T-minus 1 week: Aiming for NASTAR

The NASTAR Center. (Credit: NASTAR)

I’m coming up on a positively Everest-ian milestone in my ongoing quest to become a commercial astronaut, and it’s been a long time coming:  Astronaut training.

Supported by my spaceflight consulting firm, Astrowright Spaceflight Consulting LLC, I’m heading out in a week to attend highly specialized training offered by the only FAA-certified civilian spaceflight training outfit around.

The location?  Philadelphia, PA, at the National AeroSpace Training and Research (NASTAR) Center.

NASTAR simulator-centrifuge. (Credit: NASTAR)

Among the NASTAR Center’s many aerospace services, not only do they provide generalized spaceflight training for the many civilian tourist “spaceflight participants” who are planning sub-orbital jaunts in the next couple of years, (e.g., on Virgin Galactic’s spacecraft,) but they also offer specific sub-orbital scientist training designed to prepare researchers to withstand the forces and avoid the distractions of spaceflight so that they can do what they’ve been wanting to do for (at least in my case) an entire career:

Perform quality science off-world.

For a taste of what the training is like, (which was developed in part by SwRI and NSRC civilian scientist-astronaut forerunner Dr. Alan Stern,) check out this excellent article written by Space.com contributor Clara Moskowitz, where she chronicles her experiences attending the program last October.

In addition to more traditional classroom instruction, the program involves thrilling (to me, anyway) “right stuff” rigors, such as oxygen deprivation training, high g-force (centrifuge) simulations of spacecraft launch and re-entry, and an array of supplemental components.

Needless to say, this training will help to round out our firm’s technical expertise so that we can begin offering expanded service beyond our current pre-flight fitness training and radiation dosimetry services into full-fledged (atmospheric) microgravity and sub-orbital payload specialist territory.

Many thanks to the family and friends that have helped me to get to this point, and it goes without saying that I’ll be blogging like a maniac as I head through the program.  Expect more on this in about a week.

T-minus 168 hours and counting…

5 thoughts on “T-minus 1 week: Aiming for NASTAR

  1. Wow, you must have gotten some serious seed money for your startup, Ben! Good luck out in Pennsylvania; I look forward to reading about your experience. =)

    1. Thanks, Dave!

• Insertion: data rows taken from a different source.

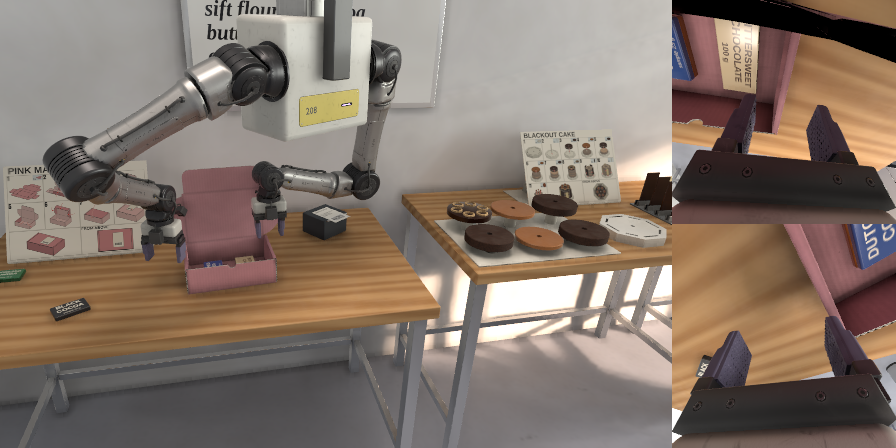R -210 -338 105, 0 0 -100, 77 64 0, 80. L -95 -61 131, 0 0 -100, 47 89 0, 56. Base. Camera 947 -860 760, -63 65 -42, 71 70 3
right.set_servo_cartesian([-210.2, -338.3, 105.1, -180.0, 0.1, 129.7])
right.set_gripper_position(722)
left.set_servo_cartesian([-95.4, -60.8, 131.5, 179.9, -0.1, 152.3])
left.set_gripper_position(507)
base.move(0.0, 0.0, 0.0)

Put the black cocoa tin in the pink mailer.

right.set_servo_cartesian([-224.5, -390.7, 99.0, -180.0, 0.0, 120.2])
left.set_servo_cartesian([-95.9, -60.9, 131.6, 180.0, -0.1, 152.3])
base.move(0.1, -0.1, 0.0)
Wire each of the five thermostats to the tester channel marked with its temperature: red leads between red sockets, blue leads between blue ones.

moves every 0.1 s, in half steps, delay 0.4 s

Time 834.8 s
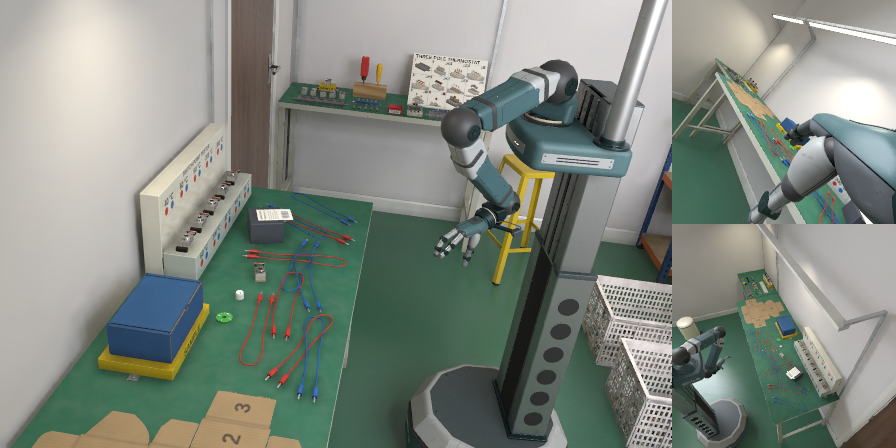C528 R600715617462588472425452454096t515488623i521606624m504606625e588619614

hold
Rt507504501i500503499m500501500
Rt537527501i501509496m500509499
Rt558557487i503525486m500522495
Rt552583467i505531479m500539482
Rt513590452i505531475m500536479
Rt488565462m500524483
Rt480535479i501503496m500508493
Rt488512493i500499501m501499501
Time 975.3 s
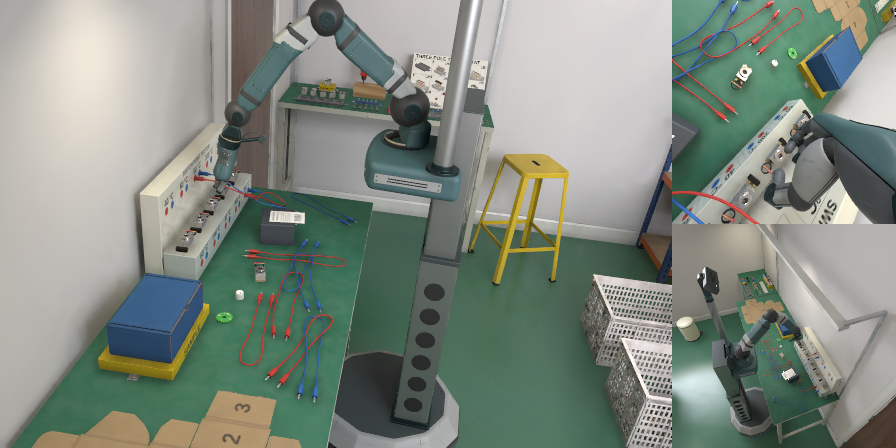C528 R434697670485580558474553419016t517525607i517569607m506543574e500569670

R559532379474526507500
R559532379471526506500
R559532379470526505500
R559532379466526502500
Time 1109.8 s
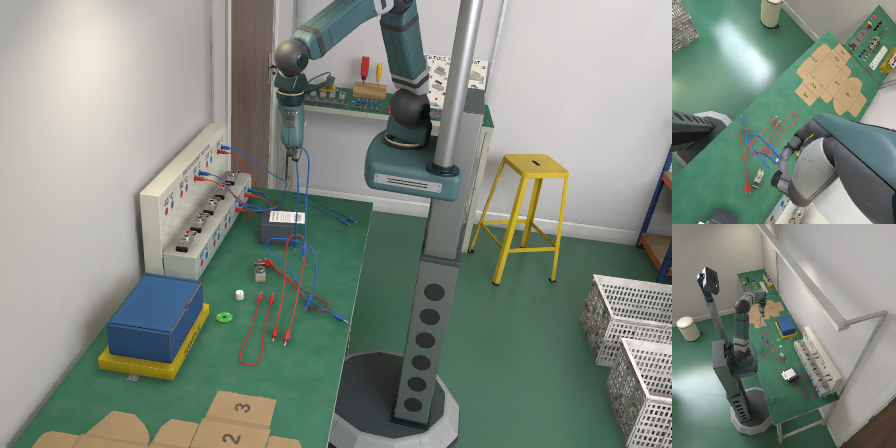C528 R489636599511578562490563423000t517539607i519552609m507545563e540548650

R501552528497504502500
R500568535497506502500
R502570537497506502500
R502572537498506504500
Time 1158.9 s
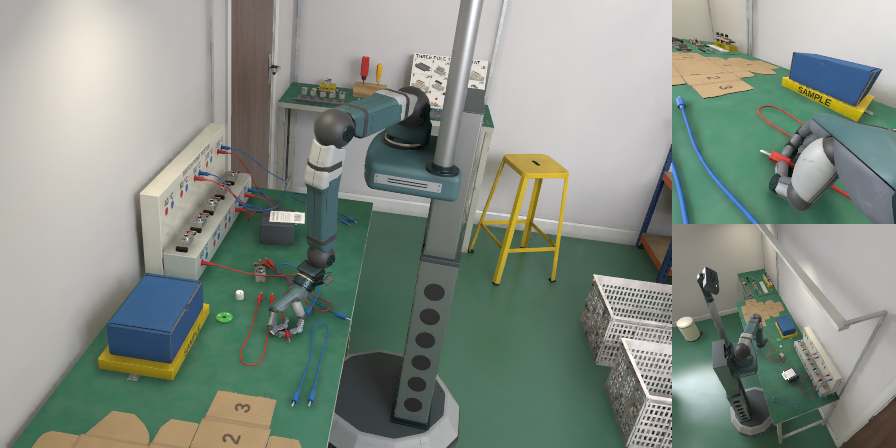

It’s great to know that even with all of the sleepless nights and long weekends, there are friends out there who’ll be ready for a victory cold one when this all takes off. *grin* Re: money, I’ve quickly learned that funding is always an issue with getting something off the ground… a chicken-and-egg problem, but we’re just focusing on one step at a time and seeing if we can’t walk all the way to orbit(!) =)


  2. Hi Ben!
    I love your webpage. Very interesting stuff, indeed. Question: Have you ever considered going into the military/space program?
    Just wondering.
    A new fan,
    (Tell your Mom and Dad hello for me.)

    1. Stephanie!

      It’s been quite awhile! Thank you so much for reading and for your kind sentiments. Answer: I had considered seriously joining the Air Force on several distinct, separate occasions. However, I knew that my real passion was field science, which there isn’t really a place for in the military – so I got into industry field geology/hydrology/radiation science and banked on future commercial spaceflight providing an opportunity for me to do some serious field science in orbit… And maybe farther out. 😉 So, it now looks like there’s a chance the gamble will pay off, and I’m grabbing on with both hands and holding on tight!

      I’ll definitely tell my parents hello for you, I’ll try and keep engaging stories coming here on the blog, and I hope all is well on your side of the screen. =) take care!